Proportion of donor-derived tdy-positive cells and latent viral DNA load in HSCT-2 recipients. Donor-derived tdy-positive cells (left column) and latent viral genomes (right column) were quantitated by the respective real-time PCRs at 12 months after HSCT-2 a in bone marrow cells (BMC) and b in lungs, liver, and spleen of the five trimeric recipients. Closed circles represent PCR data for triplicate DNA preparation samples. Median values for the percentages of tdy-positive cells are marked. The grey-shaded zone indicates absence of detectable viral DNA
Viral latency is not transplantable by HSCT
Although the latent viral DNA load was very low in the BMC of the HSCT-2 donors, there still existed the possibility that a few latent viral genomes, if present in hematopoietic stem or early progenitor cells, might be multiplied in the HSCT recipients as the hematopoietic cells engraft, proliferate, and differentiate. In addition, virus reactivation in latently infected transplanted cells or in their more differentiated progeny could lead to a primary productive infection of the recipients, which would be reflected by a massive increase in the viral DNA load. To test for this, a 1-year follow-up was made for the five HSCT-2 recipients by measuring the viral DNA load in tail vein blood in weekly intervals for 2 months and in bimonthly intervals thereafter. At no time could viral DNA be detected in tail vein blood and none of the HSCT-2 recipients ever developed signs of CMV disease (data not shown). Thus, there was no evidence whatsoever for a primary infection of the immunocompromised and therefore, highly susceptible HSCT recipients in this experimental D+R− setting of HSCT. Finally, after 12 months, viral DNA load was determined in BMC and in various organs.

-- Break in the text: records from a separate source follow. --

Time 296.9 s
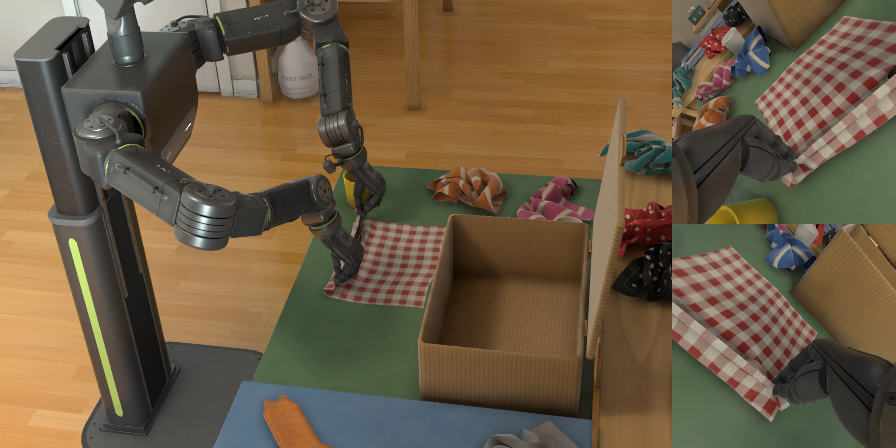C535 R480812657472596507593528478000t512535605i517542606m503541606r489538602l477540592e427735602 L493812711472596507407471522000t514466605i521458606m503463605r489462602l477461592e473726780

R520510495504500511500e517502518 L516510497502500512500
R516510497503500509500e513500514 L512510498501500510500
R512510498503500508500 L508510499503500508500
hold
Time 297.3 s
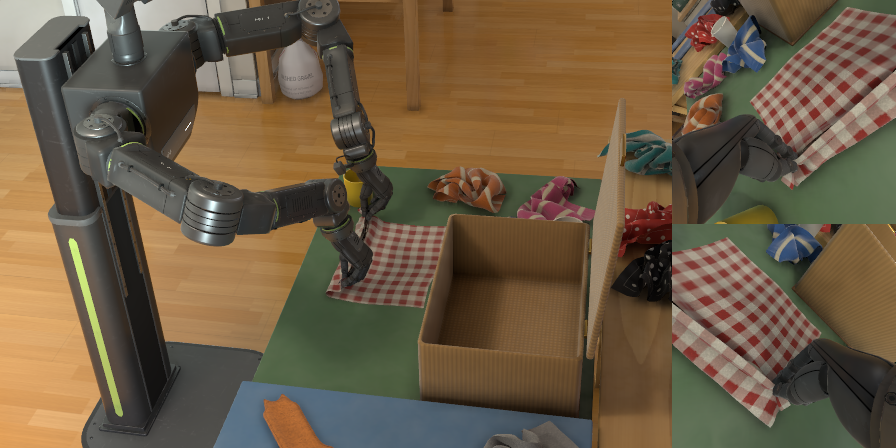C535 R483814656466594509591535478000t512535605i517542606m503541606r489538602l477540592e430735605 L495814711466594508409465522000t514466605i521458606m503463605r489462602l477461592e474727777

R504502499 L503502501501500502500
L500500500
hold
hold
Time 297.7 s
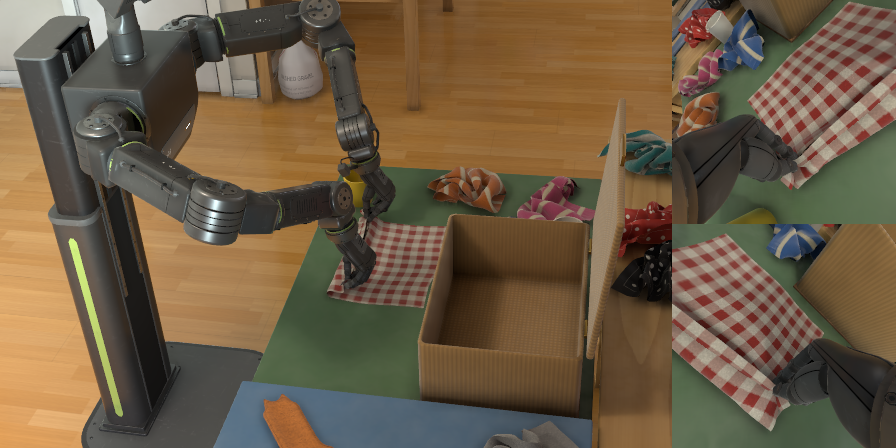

The disenchanting result is shown in Fig. 5. Whereas male (tdy gene-positive) hematopoietic cells, derived from the HSCT-1 donors 20 months earlier, were found to have repopulated the bone marrow of the XY–XX–XX HSCT-2 recipients (Fig. 5a, left column) and male progeny were present in an organotypic distribution (Fig. 5b, left column), viral genomes were absent throughout (Fig. 5a, b; right column).
Concluding remarks and outlook
In essence, we have shown that BMC from latently infected HSCT donors do not transmit virus to recipients in a murine model of MHC-matched, sex-mismatched allo-HSCT with D+R− CMV status.

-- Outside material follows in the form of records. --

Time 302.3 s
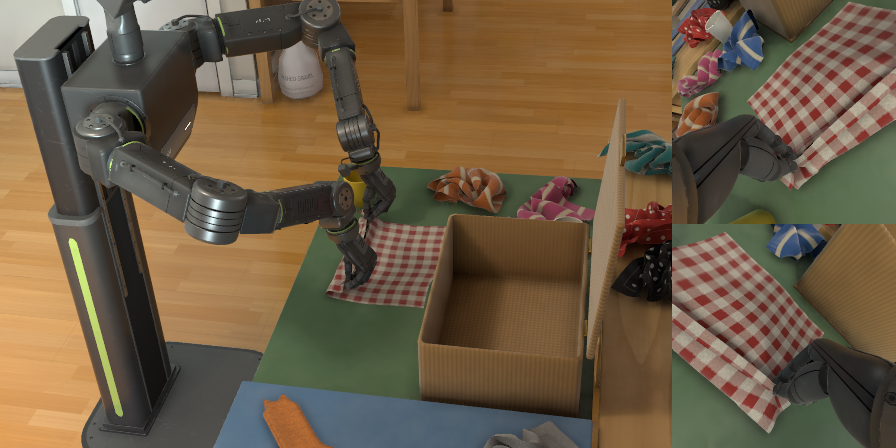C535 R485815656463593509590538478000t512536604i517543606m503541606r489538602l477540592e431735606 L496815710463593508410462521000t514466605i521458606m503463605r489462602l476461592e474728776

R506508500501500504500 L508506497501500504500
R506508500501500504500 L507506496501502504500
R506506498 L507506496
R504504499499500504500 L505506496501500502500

Sure, in view of the literature on hCMV latency in cells of the myeloid lineage one can argue that a murine model based on fibroblast-propagated mCMV-WT.Smith may not adaequately represent the clinical situation after infection with myelotropic variants of hCMV. This is certainly true. On the other hand, however, different clinical isolates of hCMV differ significantly from each other in their cell type tropism [21, 22, 43]. Therefore, regarding the establishment of latency in hematopoietic cells and the transmission of latent viral DNA by clinical HSCT, there exists no uniform answer either. Interestingly, mCMV replication is less cell-type restricted than is the replication of many hCMV isolates. In immunocompromised mice, mCMV-WT.Smith and bacterial artificial chromosome (BAC)-cloned mCMV-WT.BAC [44] replicate in many cell types, including fibrocyte-like stromal cells, many different types of epithelial cells, endothelial cells, macrophages, and dendritic cells [35]. Even an enhancer swap mutant of mCMV that carries the hCMV major immediate-early promoter-enhancer [45] (see also the contribution by Stinski and Isomura in this issue of MMI) replicated in vivo in essentially all kinds of tissues [45]. In long-term bone marrow cell cultures, however, the myelosuppressive effect of mCMV-WT.Smith could be attributed to the infection of bone marrow stroma, whereas the hematopoietic myeloid-lineage progenitor cells were not directly targeted and could thus be rescued from infected cell cultures by transfer to uninfected stromal cell monolayers [46]. Although this is a distinctive feature by which mCMV-WT.Smith and some clinical isolates/variants of hCMV differ, the majority of the isolates were found to behave like mCMV-WT.Smith in this particular respect [21, 46]. Thus, the murine model may be valid for some but not all clinical isolates or low-passage strains of hCMV.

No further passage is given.